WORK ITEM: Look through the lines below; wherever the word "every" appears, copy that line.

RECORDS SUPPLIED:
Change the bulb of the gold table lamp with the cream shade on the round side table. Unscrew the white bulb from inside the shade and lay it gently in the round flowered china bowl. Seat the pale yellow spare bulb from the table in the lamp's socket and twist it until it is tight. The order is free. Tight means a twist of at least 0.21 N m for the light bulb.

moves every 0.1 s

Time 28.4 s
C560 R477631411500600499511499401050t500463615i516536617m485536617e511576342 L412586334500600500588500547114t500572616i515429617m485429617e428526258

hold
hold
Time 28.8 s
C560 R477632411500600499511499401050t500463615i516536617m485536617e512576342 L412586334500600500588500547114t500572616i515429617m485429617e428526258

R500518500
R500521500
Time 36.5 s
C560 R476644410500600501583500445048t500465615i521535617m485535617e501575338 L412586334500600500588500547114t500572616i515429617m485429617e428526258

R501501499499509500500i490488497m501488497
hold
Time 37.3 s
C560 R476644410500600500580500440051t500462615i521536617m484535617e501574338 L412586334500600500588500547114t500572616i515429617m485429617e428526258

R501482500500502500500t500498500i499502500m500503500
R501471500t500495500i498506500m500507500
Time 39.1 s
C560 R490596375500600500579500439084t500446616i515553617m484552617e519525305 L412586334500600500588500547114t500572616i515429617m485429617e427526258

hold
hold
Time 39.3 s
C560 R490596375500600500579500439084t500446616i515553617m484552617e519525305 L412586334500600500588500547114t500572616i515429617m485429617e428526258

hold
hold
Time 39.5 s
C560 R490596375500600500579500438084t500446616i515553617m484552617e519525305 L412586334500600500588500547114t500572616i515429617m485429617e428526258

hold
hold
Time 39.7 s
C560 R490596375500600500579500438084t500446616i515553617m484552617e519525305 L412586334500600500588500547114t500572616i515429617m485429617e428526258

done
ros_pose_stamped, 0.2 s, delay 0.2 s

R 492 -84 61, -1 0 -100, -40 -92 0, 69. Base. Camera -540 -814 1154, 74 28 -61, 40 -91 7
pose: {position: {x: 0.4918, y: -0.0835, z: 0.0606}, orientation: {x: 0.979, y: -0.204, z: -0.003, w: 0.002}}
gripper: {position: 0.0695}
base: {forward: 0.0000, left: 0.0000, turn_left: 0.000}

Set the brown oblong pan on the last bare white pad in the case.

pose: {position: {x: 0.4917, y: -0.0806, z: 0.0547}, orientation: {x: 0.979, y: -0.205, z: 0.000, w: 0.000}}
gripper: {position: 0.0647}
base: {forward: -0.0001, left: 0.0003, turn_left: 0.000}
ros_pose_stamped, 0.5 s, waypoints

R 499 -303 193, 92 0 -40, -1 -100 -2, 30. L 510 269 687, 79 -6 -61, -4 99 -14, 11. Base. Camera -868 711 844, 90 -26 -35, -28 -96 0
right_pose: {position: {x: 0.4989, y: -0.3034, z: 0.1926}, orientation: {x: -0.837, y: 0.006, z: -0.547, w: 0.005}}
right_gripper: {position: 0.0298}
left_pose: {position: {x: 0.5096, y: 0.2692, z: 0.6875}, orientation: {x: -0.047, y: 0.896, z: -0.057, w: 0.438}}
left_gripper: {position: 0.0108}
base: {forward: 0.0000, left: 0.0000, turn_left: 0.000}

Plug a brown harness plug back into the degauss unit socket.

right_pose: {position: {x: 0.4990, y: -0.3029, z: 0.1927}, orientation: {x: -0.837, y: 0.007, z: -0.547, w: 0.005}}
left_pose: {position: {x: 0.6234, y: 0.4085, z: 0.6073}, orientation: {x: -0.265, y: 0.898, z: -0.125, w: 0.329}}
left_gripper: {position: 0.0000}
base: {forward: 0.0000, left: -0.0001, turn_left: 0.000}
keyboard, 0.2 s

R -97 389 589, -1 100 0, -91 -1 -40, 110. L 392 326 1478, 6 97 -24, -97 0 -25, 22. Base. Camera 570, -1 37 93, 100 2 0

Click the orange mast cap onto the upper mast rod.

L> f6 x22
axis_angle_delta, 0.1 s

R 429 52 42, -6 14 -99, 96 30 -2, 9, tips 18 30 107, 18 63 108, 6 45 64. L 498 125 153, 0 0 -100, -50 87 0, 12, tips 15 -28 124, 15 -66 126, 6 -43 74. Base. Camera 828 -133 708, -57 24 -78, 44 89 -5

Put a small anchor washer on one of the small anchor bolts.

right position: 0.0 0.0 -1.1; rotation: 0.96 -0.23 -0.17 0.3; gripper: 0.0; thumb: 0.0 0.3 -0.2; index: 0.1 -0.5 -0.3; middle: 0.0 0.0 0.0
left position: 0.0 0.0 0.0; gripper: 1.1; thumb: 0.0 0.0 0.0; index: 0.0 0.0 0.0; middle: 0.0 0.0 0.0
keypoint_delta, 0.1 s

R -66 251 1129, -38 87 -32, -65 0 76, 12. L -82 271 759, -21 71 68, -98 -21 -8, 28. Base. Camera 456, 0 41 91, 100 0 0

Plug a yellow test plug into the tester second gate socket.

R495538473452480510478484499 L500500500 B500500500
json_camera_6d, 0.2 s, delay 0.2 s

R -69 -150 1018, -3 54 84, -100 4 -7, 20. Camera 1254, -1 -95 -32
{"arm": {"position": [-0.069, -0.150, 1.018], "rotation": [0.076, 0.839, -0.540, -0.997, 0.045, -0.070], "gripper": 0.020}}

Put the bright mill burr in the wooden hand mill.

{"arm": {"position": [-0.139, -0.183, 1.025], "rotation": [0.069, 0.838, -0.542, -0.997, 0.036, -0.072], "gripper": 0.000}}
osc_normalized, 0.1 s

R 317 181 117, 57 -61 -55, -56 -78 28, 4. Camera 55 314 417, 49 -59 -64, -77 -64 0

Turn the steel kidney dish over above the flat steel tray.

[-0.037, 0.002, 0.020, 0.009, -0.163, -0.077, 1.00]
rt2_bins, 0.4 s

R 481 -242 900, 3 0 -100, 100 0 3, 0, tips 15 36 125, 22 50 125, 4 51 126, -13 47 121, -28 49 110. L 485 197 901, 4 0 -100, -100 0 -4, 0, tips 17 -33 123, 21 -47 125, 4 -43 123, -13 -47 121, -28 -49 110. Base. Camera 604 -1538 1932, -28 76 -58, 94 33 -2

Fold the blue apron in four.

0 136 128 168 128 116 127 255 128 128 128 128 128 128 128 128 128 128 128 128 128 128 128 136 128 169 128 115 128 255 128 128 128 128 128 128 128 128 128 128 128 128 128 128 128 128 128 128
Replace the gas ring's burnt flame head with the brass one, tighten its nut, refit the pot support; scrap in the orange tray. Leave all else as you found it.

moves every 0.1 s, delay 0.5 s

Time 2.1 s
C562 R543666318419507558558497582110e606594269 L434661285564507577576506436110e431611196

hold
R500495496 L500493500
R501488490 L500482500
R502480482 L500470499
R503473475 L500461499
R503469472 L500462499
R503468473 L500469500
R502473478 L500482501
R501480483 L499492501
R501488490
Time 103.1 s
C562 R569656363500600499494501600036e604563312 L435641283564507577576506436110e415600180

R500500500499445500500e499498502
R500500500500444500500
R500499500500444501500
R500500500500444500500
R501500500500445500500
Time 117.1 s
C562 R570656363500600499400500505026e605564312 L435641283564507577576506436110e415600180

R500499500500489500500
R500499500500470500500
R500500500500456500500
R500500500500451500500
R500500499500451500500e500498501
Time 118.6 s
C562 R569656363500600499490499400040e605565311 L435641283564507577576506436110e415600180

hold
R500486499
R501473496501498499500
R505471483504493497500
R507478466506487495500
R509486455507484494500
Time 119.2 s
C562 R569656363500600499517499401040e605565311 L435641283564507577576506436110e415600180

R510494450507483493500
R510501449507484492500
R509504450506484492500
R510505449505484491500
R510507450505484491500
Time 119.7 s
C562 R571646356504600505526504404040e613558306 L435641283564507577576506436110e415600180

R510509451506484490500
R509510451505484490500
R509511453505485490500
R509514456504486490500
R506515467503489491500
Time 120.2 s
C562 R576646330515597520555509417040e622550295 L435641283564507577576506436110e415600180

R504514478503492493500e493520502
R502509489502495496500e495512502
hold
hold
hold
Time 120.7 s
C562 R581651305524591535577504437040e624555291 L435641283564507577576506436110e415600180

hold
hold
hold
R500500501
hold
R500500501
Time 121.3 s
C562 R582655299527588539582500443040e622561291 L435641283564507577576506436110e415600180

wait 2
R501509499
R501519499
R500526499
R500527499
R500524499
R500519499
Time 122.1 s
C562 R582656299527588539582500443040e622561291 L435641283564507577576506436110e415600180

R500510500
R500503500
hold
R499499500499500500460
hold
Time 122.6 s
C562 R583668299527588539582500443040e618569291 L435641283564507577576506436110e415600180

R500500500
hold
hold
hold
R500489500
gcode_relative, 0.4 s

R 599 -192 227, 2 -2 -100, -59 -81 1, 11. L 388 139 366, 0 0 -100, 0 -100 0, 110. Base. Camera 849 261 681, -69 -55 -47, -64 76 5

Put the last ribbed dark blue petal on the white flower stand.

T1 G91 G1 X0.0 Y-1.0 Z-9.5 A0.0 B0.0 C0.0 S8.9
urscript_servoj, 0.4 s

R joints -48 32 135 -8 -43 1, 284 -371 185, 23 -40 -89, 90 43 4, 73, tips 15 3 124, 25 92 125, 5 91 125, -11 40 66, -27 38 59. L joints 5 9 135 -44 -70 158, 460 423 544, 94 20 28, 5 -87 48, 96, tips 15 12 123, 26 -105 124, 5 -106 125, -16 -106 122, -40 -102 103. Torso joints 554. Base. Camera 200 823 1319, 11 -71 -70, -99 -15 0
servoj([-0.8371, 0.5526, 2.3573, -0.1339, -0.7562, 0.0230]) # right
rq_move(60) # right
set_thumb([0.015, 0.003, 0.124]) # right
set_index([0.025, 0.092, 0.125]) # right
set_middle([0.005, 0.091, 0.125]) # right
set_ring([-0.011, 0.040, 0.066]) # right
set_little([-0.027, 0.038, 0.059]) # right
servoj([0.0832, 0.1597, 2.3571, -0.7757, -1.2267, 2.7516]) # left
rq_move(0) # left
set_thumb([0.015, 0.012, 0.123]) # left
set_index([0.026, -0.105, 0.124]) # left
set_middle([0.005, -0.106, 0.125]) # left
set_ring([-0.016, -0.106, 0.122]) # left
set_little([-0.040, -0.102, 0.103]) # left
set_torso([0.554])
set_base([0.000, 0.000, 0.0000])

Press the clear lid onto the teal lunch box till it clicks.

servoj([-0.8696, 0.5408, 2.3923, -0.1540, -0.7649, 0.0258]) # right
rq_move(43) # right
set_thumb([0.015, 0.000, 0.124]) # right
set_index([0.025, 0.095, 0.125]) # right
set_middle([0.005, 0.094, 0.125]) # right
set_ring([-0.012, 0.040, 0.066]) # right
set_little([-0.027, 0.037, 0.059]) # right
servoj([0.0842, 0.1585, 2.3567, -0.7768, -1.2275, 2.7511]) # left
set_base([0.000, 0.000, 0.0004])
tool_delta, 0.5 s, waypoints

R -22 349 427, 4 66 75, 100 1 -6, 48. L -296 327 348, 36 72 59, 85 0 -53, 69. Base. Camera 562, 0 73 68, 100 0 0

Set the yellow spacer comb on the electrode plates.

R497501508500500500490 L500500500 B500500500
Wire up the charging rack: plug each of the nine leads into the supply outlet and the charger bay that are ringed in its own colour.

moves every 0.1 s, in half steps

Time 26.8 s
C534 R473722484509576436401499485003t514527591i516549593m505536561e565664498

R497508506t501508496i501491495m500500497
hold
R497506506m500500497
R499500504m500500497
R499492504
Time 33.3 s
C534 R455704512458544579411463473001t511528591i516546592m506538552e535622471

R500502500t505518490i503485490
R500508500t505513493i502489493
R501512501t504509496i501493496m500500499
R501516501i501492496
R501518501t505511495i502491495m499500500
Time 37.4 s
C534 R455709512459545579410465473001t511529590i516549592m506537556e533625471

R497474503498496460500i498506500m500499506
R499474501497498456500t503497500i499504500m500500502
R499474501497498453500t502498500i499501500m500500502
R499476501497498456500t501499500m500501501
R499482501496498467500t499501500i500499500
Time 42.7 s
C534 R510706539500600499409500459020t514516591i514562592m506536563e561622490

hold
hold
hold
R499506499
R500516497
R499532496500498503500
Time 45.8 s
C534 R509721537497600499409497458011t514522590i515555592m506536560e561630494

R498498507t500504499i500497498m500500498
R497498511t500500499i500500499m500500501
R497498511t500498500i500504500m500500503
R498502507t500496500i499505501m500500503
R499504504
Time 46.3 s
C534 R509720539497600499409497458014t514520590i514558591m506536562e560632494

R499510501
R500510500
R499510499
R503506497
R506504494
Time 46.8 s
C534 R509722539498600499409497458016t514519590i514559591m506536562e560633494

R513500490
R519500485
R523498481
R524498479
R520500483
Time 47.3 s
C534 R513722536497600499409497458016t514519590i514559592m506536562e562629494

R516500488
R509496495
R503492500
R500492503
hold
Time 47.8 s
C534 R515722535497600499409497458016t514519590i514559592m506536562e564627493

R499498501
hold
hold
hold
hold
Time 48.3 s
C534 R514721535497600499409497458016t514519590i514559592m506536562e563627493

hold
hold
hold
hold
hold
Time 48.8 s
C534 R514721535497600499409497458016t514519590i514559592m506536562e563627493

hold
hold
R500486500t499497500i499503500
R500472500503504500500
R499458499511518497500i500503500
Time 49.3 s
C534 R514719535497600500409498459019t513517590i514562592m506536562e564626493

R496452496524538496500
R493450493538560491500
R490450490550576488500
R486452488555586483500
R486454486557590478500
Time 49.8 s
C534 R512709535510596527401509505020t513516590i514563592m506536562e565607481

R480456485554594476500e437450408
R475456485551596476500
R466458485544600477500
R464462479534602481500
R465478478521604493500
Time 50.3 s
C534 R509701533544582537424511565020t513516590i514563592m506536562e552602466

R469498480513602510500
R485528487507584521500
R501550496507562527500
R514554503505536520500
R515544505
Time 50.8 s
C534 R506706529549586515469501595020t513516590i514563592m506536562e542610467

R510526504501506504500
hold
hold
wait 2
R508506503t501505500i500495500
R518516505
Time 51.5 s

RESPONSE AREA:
moves every 0.1 s
moves every 0.1 s, delay 0.5 s
moves every 0.1 s, in half steps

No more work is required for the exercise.